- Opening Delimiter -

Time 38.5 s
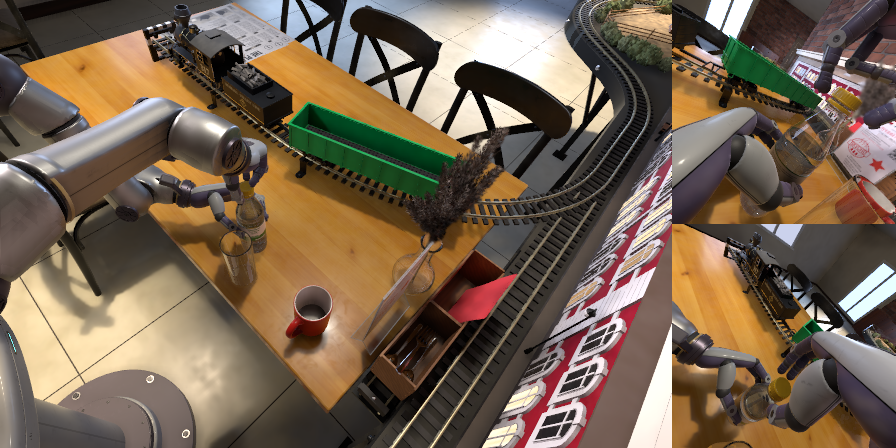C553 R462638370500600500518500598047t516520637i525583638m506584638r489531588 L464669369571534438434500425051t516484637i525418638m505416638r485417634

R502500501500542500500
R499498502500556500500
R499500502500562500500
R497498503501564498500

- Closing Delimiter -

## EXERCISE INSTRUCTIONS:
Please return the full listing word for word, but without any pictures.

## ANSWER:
Time 38.5 s
C553 R462638370500600500518500598047t516520637i525583638m506584638r489531588 L464669369571534438434500425051t516484637i525418638m505416638r485417634

R502500501500542500500
R499498502500556500500
R499500502500562500500
R497498503501564498500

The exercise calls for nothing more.